The line before the last line (DISK=$DISK" > /mnt/root/chroot) should be changed to DISK=\"$DISK\"" > /mnt/root/chroot otherwise when you will source back the file and you have several disks in your installation, only the first one will be read-back in the chroot, the last one being interpreted as a command.

ghost commented 2 years ago

grub (hd0,gpt2)

There are two options. One is to remove /etc/grub.d/09_fix_root_on_zfs file and regenerate grub menu. (Again I recommend you to install bieaz so that you can use bieaz menu -g instead of grub2-mkconfig -o /boot/efi/EFI/rocky/grub.cfg then mirror EFI content. bieaz has built-in support for mirrored EFI partitions.) This has its own set of drawbacks including, if unlucky, the possibility of rendering your system unbootable.

The second one is to just unplug the USB drive before reboot.

ghost commented 2 years ago

someone installed it but does not use it because he doesn't know the role of the package

There's no concern of that because I hooked bieaz with DNF package manager: when you have it installed, it would took snapshots automatically whenever you use DNF like install, remove, or update packages.

You can still install it with:

dnf copr enable -y m0p/bieaz
dnf install -y bieaz python3-dnf-plugin-rozb3
ghost commented 2 years ago

last one being interpreted as a command.

Thanks for the tip. Will open a pull request once we sorted out the current issue.

mdiepart commented 2 years ago

someone installed it but does not use it because he doesn't know the role of the package

There's no concern of that because I hooked bieaz with DNF package manager: when you have it installed, it would took snapshots automatically whenever you use DNF like install, remove, or update packages.

You can still install it with:

dnf copr enable -y m0p/bieaz
dnf install -y bieaz python3-dnf-plugin-rozb3

What I mean is that if it were me I wouldn't have thought about restoring the system using bieaz.

ghost commented 2 years ago

We are a special case because the installation is broken from start, so that assistance from me was needed. (maybe I should add a note somewhere)
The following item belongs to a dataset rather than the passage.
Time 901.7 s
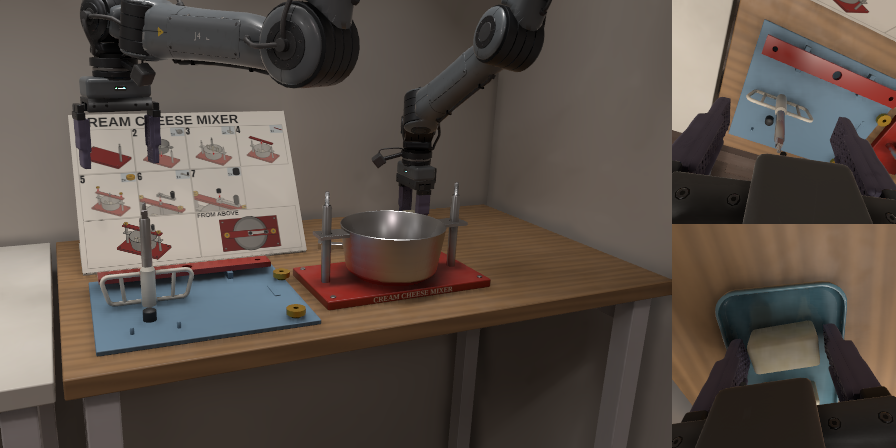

Normally I would expect the system to be broken by package updates, in that case one can easily recover from GRUB menu.

mdiepart commented 2 years ago

Yeah okay I see what you mean.

I tried several things to fix the boot issue but nothing worked. The UUID grub uses appears nowhere in my system except in grub (it is not listed by blkid), and when I change the set root=hd0,gpt2 for set root= search -u --no-floppy <grub-uuid> manually for the UUID grub uses, it detects hd1,gpt1 instead of the expected hd1,gpt2. I tried by searching by label too (bpool_$INST_UUID) but it had the same problem. Maybe the search needs to be done later? I will let go of that as I do not have time to work on that now.

Thank you very much for your help. I do not think there is any issue to discuss here any more.

ghost commented 2 years ago

GRUB is a complex piece of software -- it's essentially a miniature (stage1 = 1MB) operating system in disguise., with support for almost every architecture (i386, x86_64, mips, ppc, arm32/64).

I tinkered with it a bit when I was developing GRUB menu integration for bieaz.

About the set root bit: if you have the time and patience (I spent about 3 months on writing bieaz and the guides), you will need to read the source code for grub, specifically grub-mkconfig and 10_linux.

A tip for bieaz: multi-disk support (mirror EFI content) is not enabled by default. You need to enable it inside /etc/bieaz.cfg.